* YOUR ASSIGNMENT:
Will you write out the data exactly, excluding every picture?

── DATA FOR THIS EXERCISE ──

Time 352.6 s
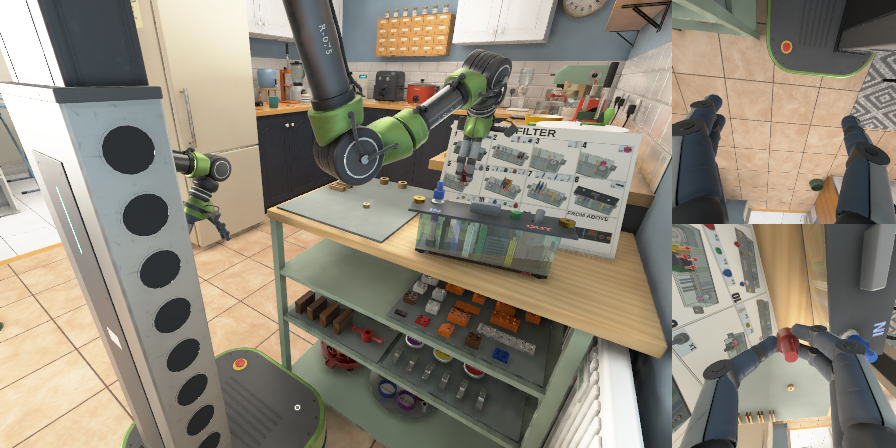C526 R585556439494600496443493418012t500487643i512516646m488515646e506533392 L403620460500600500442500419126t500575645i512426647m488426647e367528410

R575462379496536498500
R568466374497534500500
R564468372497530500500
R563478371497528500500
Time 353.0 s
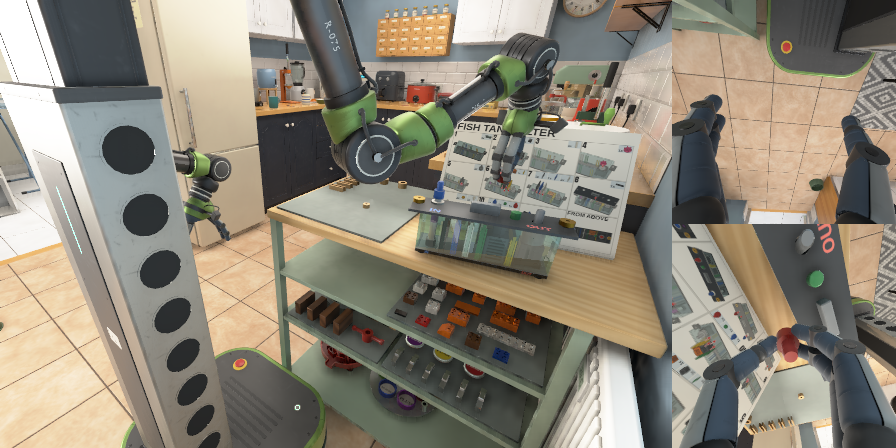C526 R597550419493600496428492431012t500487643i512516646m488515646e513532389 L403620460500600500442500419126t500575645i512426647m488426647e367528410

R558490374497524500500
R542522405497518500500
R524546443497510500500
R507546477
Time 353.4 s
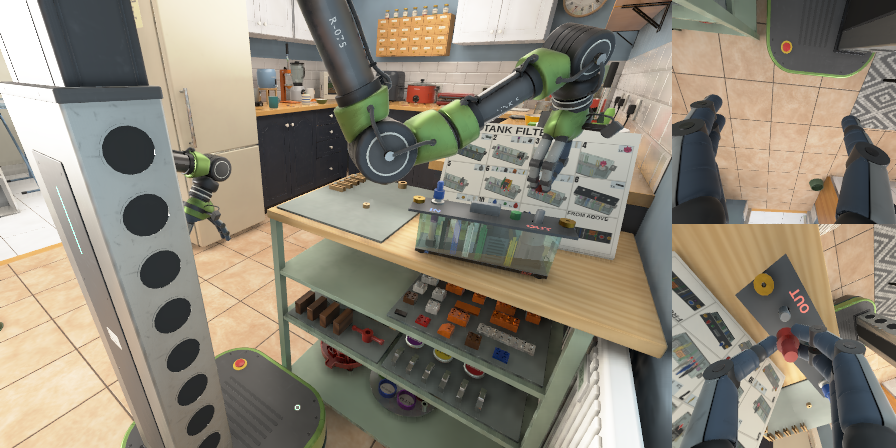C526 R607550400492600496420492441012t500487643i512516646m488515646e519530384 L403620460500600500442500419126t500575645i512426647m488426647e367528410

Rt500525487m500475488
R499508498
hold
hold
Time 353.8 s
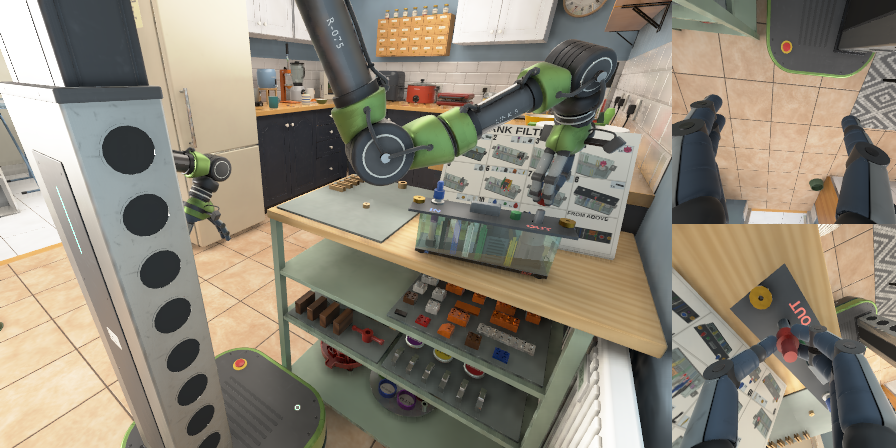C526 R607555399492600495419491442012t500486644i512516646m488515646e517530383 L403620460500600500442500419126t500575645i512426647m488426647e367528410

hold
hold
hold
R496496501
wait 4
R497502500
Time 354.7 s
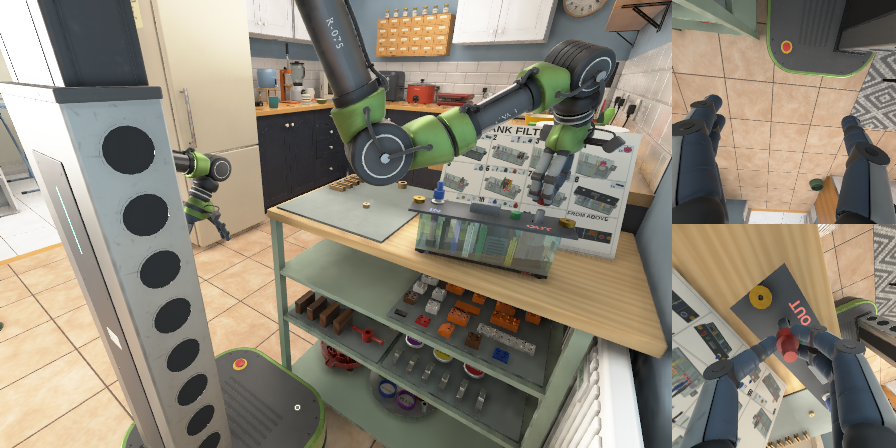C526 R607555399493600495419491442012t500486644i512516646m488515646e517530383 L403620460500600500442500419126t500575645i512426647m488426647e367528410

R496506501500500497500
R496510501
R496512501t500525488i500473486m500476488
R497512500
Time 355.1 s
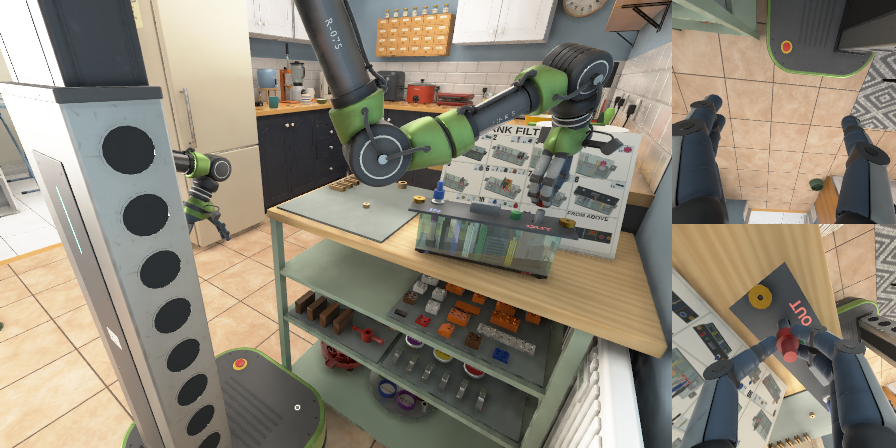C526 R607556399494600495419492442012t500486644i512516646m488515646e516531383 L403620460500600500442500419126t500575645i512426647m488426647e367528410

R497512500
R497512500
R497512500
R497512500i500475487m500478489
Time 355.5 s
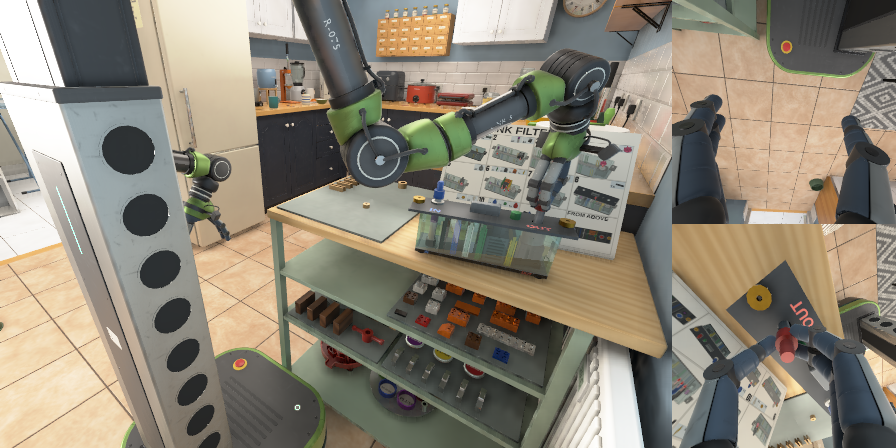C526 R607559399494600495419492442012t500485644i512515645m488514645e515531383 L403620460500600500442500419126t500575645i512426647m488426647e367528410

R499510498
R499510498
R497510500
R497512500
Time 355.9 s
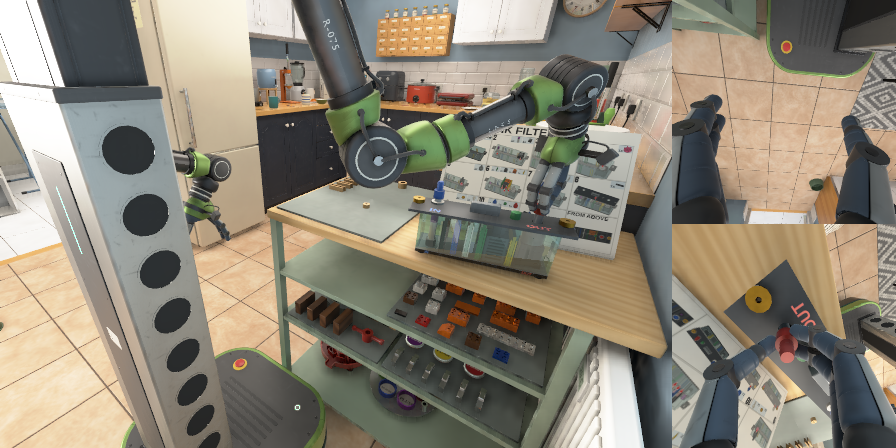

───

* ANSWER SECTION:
Time 352.6 s
C526 R585556439494600496443493418012t500487643i512516646m488515646e506533392 L403620460500600500442500419126t500575645i512426647m488426647e367528410

R575462379496536498500
R568466374497534500500
R564468372497530500500
R563478371497528500500
Time 353.0 s
C526 R597550419493600496428492431012t500487643i512516646m488515646e513532389 L403620460500600500442500419126t500575645i512426647m488426647e367528410

R558490374497524500500
R542522405497518500500
R524546443497510500500
R507546477
Time 353.4 s
C526 R607550400492600496420492441012t500487643i512516646m488515646e519530384 L403620460500600500442500419126t500575645i512426647m488426647e367528410

Rt500525487m500475488
R499508498
hold
hold
Time 353.8 s
C526 R607555399492600495419491442012t500486644i512516646m488515646e517530383 L403620460500600500442500419126t500575645i512426647m488426647e367528410

hold
hold
hold
R496496501
wait 4
R497502500
Time 354.7 s
C526 R607555399493600495419491442012t500486644i512516646m488515646e517530383 L403620460500600500442500419126t500575645i512426647m488426647e367528410

R496506501500500497500
R496510501
R496512501t500525488i500473486m500476488
R497512500
Time 355.1 s
C526 R607556399494600495419492442012t500486644i512516646m488515646e516531383 L403620460500600500442500419126t500575645i512426647m488426647e367528410

R497512500
R497512500
R497512500
R497512500i500475487m500478489
Time 355.5 s
C526 R607559399494600495419492442012t500485644i512515645m488514645e515531383 L403620460500600500442500419126t500575645i512426647m488426647e367528410

R499510498
R499510498
R497510500
R497512500
Time 355.9 s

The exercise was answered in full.